Enam Fakultas, Satu Kebanggaan
Pagi itu, satu per satu wisudawan naik ke atas panggung mewakili enam rumpun keilmuan. Fakultas Ekonomi dan Bisnis Islam menyumbang jumlah wisudawan terbanyak dengan 234 orang, disusul Fakultas Tarbiyah dan Ilmu Keguruan dengan 187 orang. Fakultas Dakwah dan Komunikasi melepas 56 lulusan, Fakultas Syariah 44 orang, Fakultas Ushuluddin, Adab, dan Dakwah 34 orang, serta Program Pascasarjana menyumbang 25 wisudawan magister. Total, 580 nama dipanggil dan 580 jabat tangan diberikan pagi itu.
Ketua Senat IAIN Pontianak, Dwi Surya Atmaja, menutup rangkaian Sidang Senat Terbuka dengan kata-kata yang merendah, alih-alih sekadar berbangga atas capaian tersebut.
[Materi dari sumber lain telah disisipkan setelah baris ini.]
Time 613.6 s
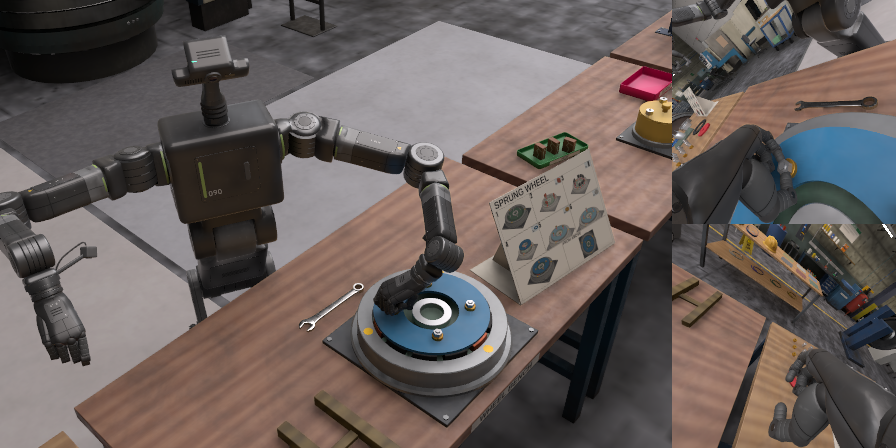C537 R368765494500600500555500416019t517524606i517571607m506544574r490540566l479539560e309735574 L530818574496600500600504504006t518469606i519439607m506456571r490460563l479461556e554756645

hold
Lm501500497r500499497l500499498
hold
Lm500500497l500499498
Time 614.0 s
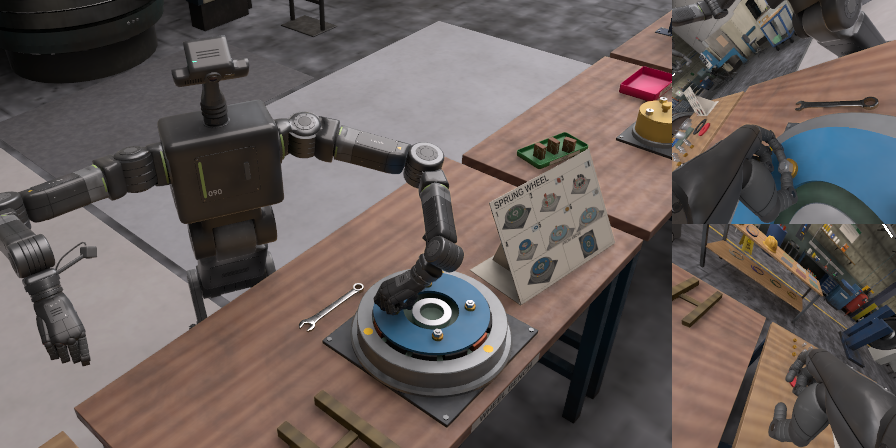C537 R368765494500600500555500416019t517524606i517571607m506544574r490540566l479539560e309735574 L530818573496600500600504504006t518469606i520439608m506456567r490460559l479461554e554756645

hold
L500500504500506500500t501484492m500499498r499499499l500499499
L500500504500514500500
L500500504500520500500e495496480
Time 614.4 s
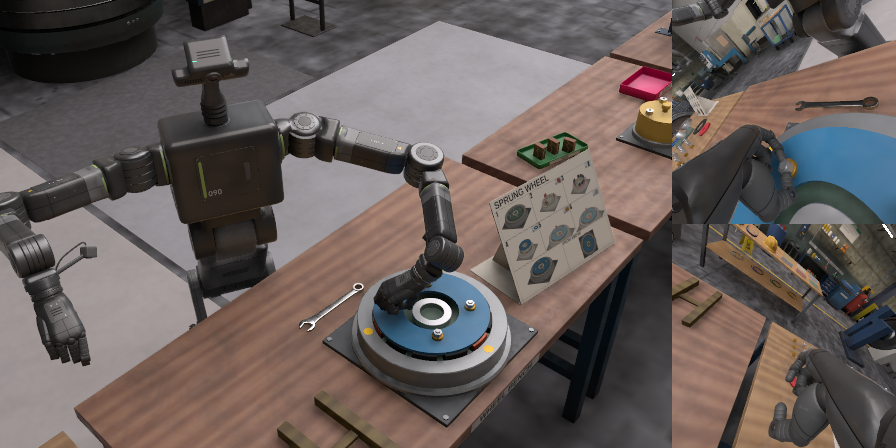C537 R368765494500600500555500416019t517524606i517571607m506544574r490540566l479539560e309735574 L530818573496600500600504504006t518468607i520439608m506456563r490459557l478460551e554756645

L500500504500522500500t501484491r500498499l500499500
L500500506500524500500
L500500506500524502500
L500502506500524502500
“Izinkan kami mewakili dosen dan karyawan IAIN Pontianak untuk mengucapkan banyak terima kasih atas kepercayaan yang Bapak Ibu berikan kepada kami. Izinkan kami juga mewakili keluarga besar IAIN Pontianak untuk memohon maaf atas segala kekurangan dan kekhilafan yang kami lakukan dalam mengemban amanah maupun kepercayaan yang Bapak Ibu berikan,” ucapnya.
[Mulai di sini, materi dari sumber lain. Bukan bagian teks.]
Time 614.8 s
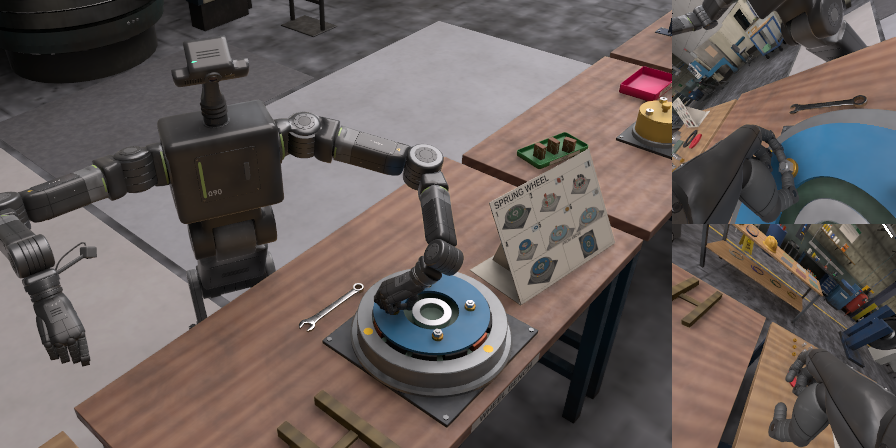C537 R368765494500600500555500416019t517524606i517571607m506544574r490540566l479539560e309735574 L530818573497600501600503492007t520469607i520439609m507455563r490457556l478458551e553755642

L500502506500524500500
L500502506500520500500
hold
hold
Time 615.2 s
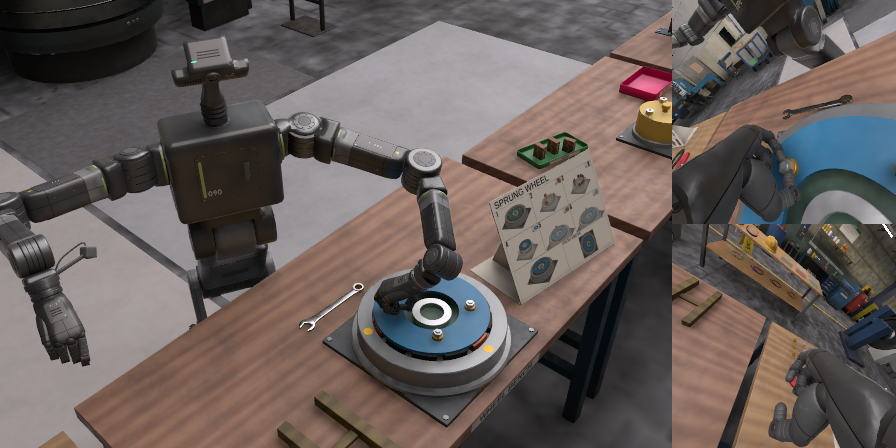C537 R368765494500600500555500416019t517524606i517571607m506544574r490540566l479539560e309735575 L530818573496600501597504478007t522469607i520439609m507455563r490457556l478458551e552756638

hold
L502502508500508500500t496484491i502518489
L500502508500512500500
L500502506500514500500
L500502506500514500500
Air Mata yang Nyaris Jatuh di Depan Panggung
Di antara ratusan wajah bahagia pagi itu, satu nama disebut berulang kali dari podium: Siti Khadijah, yang dinobatkan sebagai wisudawan terbaik IAIN Pontianak. Ketika ditemui usai acara, ia masih tampak setengah tak percaya dengan apa yang baru saja terjadi.
“Perasaan saya senang, happy tentunya, dan enggak nyangka juga bisa dapat banyak banget penghargaan dari kampus, dari prodi, fakultas, kemudian institut. Bener-bener enggak nyangka, bahkan tadi sempat pengin nangis di depan, cuma saya tahan,” ungkapnya sambil tersenyum.
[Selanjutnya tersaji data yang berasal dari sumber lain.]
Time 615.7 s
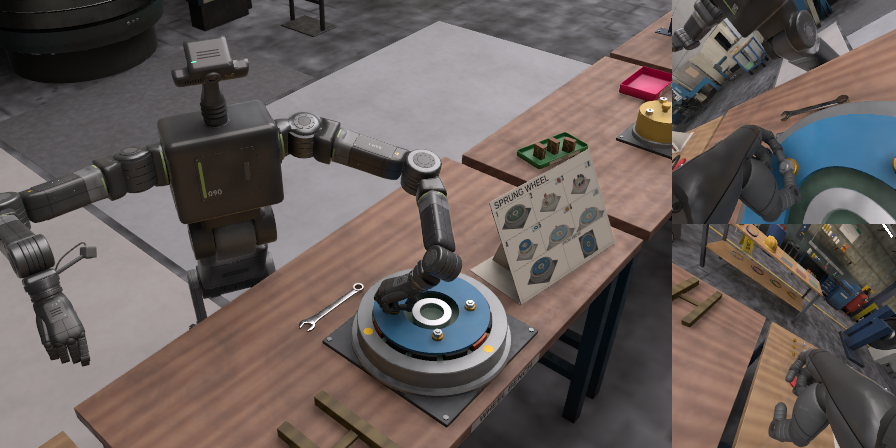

Kepada adik-adik tingkatnya yang masih berjuang di bangku kuliah, Siti membagikan resep sederhana yang ia jalani selama bertahun-tahun: disiplin masuk kelas tepat waktu, mencatat setiap materi, tidak membolos, dan tidak segan bertanya kepada dosen begitu ada hal yang membingungkan.
“Semoga mahasiswa IAIN yang masih kuliah tetap semangat kuliahnya, dan jangan disia-siakan dunia perkuliahan ini. Belajarnya lebih rajin, kalau misalnya ada tugas jangan lupa dikerjakan dan tidak ditunda-tunda,” pesannya, menutup obrolan singkat pagi itu.
Satu Bab Selesai, Bab Baru Dimulai
Matahari semakin tinggi ketika prosesi wisuda usai. Toga-toga yang tadi pagi masih terasa asing di pundak kini menjadi bukti sah bahwa satu perjalanan panjang telah tuntas. Namun seperti yang diingatkan Rektor Wajidi di awal acara, hari itu bukan garis akhir, ia hanyalah satu titik dalam sejarah panjang yang masih akan terus ditulis, baik oleh 580 wisudawan yang kini melangkah keluar dari gerbang kampus, maupun oleh IAIN Pontianak sendiri yang tengah bersiap menyongsong wajah barunya sebagai UIN.